A celebration on the promenade at Morecambe brought together a host of sporting celebrities on the third anniversary of the town’s parkrun. But the event was about much more than running, or sport, as the community came together to raise awareness of mental health issues and inclusivity.
At the heart of the celebration was the unveiling of a plaque, embedded into the promenade, by the founder of parkrun, Paul Sinton-Hewitt. Begun back in 2004 when 13 people ran 5k round Bushy Park in London, parkrun now has more than seven million people signed up worldwide, operates in 22 countries, and is still free, for everyone and anyone to walk, jog or run, every Saturday morning.
Visitors included Graham Hicks, the former world champion strongman who hails from Morecambe (and ran the route with one of his daughters on his shoulders), members of the Morecambe Ladies and Girls football club, Morecambe and Lancaster Open Water Swimmers, and Morecambe Community Runners.
This group, established by Stuart Nevin to encourage people suffering from addiction, depression, physical and emotional stresses to get into running as a form of exercise, with the aim of giving people space and support to “clear their heads and connect with others”, won the 2021 North West Community of the year award for supporting people to improve their mental health through running.
Playing a key role on the sidelines was the local Bay Medical Group who are working with parkrun to promote physical activity as an antidote to many health problems and issues, and whose GPs are actually prescribing parkrun in some instances instead of medication. They also contributed to the cost of the plaque. Also there were representatives from the Samaritans, and Alzherimers Research UK.
The event – and the commissioning of the plaque – was organised by David Hewitt, one of the core volunteer team at Morecambe Prom parkrun, who has a background in many different sports.
He said: “We are very proud of our town and the sporting celebrities who have come from here, and we are thrilled with the way that our own parkrun here has become so popular in the last three years.
“But we know that parkrun has become much more to so many people than just a sporting event. There are those who say it has changed their lives, even saved their lives. And that applies to the volunteers as well as the particpants.”

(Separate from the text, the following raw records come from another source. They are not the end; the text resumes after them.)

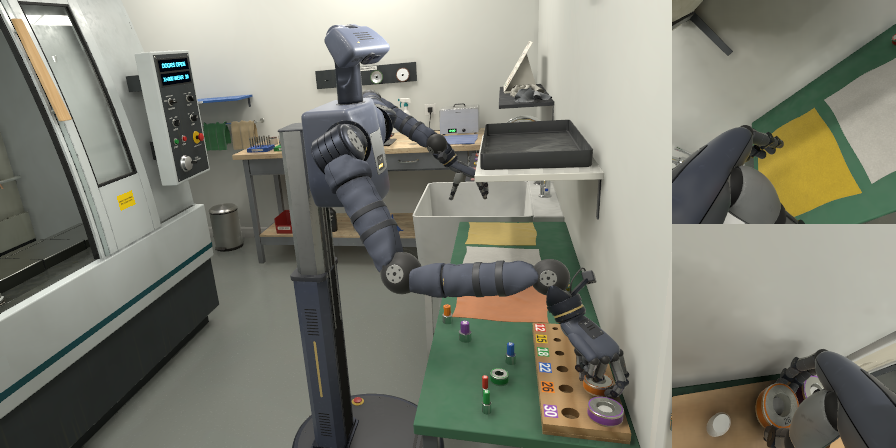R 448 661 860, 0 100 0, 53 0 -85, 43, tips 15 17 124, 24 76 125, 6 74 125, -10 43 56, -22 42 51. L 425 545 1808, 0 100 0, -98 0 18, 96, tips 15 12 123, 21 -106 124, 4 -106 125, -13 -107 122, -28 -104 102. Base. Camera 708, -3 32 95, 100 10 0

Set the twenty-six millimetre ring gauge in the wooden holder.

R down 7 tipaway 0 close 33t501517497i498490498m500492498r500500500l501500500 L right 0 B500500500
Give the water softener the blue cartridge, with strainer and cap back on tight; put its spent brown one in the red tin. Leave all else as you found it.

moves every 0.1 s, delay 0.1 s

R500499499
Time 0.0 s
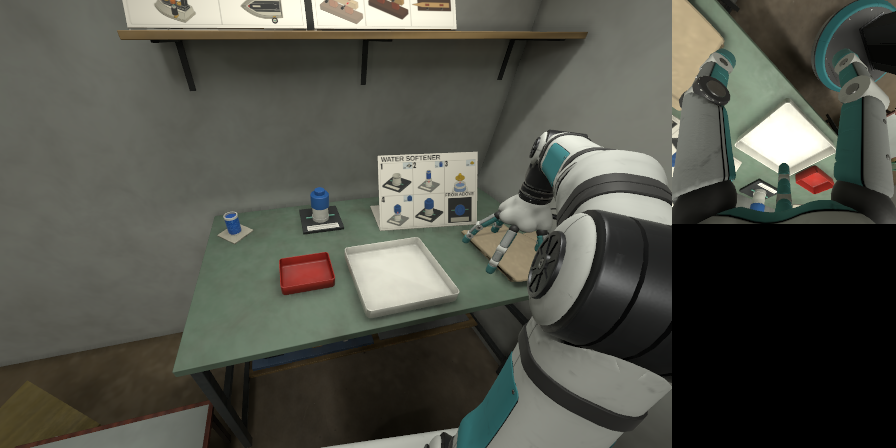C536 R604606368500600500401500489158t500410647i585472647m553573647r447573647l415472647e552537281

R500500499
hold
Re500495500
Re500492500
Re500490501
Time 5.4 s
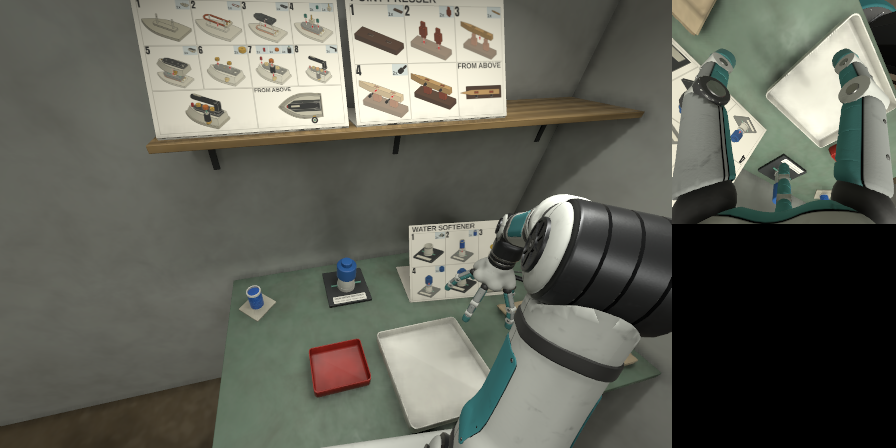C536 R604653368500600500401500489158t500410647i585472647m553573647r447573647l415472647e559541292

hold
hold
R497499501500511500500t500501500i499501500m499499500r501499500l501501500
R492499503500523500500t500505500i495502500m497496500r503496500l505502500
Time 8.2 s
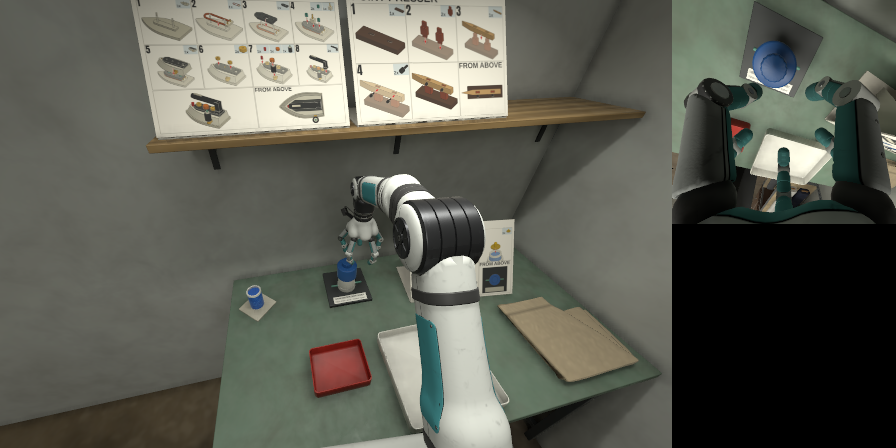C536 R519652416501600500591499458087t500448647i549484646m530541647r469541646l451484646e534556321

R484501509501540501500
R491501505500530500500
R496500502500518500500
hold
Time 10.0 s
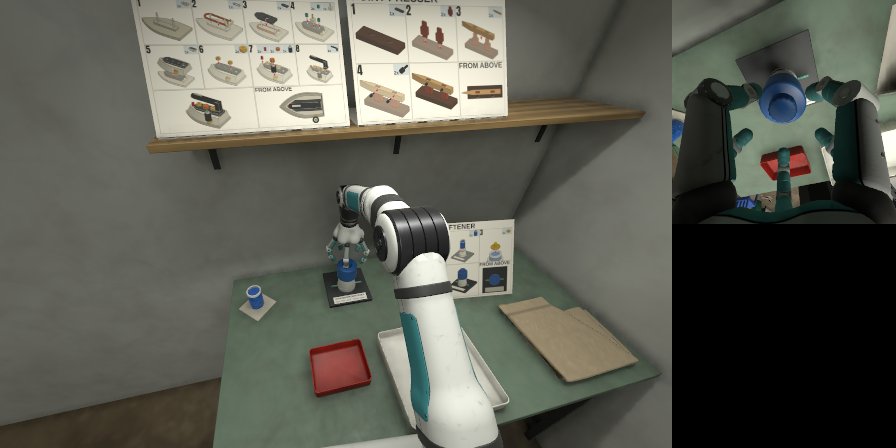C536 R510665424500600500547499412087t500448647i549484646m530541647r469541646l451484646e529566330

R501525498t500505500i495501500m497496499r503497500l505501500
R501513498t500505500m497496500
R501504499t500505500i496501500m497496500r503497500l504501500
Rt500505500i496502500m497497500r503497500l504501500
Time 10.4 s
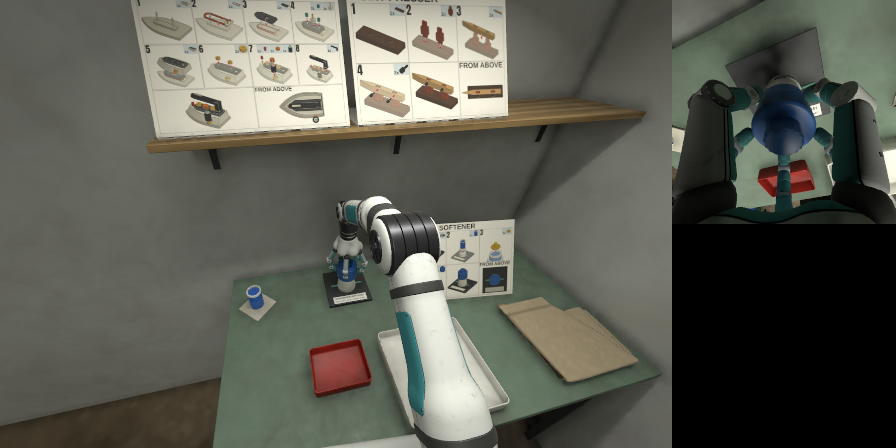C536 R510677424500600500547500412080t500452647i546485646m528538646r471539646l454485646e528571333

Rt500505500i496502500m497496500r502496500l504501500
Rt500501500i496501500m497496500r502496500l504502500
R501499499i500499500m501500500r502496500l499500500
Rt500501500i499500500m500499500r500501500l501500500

Paul Sinton-Hewitt, who was running the Morecambe event for the first time with his wife Joanne, had no grand, all-encompassing plan to create a global phenomenon. “I simply invited some of my friends to the park because I was injured, and lonely. I was solving a problem for myself.”

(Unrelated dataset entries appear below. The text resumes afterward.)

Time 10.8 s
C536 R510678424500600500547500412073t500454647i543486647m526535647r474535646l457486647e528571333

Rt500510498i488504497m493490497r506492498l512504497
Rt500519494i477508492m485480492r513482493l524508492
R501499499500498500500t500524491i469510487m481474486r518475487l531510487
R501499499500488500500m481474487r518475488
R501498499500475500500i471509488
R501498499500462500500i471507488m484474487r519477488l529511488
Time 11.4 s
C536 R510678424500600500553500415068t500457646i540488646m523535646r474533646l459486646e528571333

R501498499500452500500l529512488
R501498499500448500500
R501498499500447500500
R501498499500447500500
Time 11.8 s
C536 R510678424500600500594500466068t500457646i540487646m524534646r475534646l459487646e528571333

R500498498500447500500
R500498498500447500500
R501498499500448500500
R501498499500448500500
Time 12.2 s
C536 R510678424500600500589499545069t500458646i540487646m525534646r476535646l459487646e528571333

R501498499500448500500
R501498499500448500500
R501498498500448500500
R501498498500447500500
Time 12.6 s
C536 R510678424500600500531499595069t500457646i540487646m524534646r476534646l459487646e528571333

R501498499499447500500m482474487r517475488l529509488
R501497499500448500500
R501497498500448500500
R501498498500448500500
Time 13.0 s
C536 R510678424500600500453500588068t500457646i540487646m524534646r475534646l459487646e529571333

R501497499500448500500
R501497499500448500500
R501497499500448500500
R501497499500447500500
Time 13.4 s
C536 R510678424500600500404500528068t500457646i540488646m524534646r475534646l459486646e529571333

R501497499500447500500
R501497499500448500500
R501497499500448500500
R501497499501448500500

But what began as an excuse to be with his friends, became something with worldwide impact. “I had a need to be active, outdoors and social. What I didn’t know was so that so did everybody else. parkrun brings people together in a way too often overlooked by modern society, in a way that empowers the most wonderful aspects of the human spirit.
“It offers everyone the opportunity to be involved in something positive that is constructive and joyful, to be part of their community, and to contribute to the health and happiness of their fellow humans.” Paul was awarded the Albert Medal by the Royal Society of Arts for building a global participation movement.

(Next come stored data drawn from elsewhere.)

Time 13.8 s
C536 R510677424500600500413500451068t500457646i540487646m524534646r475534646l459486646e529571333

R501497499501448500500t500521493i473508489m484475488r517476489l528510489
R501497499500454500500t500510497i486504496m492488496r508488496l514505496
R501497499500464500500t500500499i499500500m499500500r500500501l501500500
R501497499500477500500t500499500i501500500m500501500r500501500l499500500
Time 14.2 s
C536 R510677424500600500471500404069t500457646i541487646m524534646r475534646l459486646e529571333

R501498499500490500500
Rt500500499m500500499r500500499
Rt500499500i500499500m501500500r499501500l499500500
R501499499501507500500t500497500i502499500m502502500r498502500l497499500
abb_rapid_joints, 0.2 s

“We wanted to find a permanent way to celebrate sporting achievement at any level, and we couldn’t think of a better time to do so than on a Saturday morning when parkrun is enjoyed by so many people here,” said David Hewitt.
Most of the funding for the plaque – and a smaller one at the turn-around point of the parkrun route – came from Morecambe BID, along with David Hewitt, Debra Bunting, and Graeme Moorby, as well as the Bay Medical Group.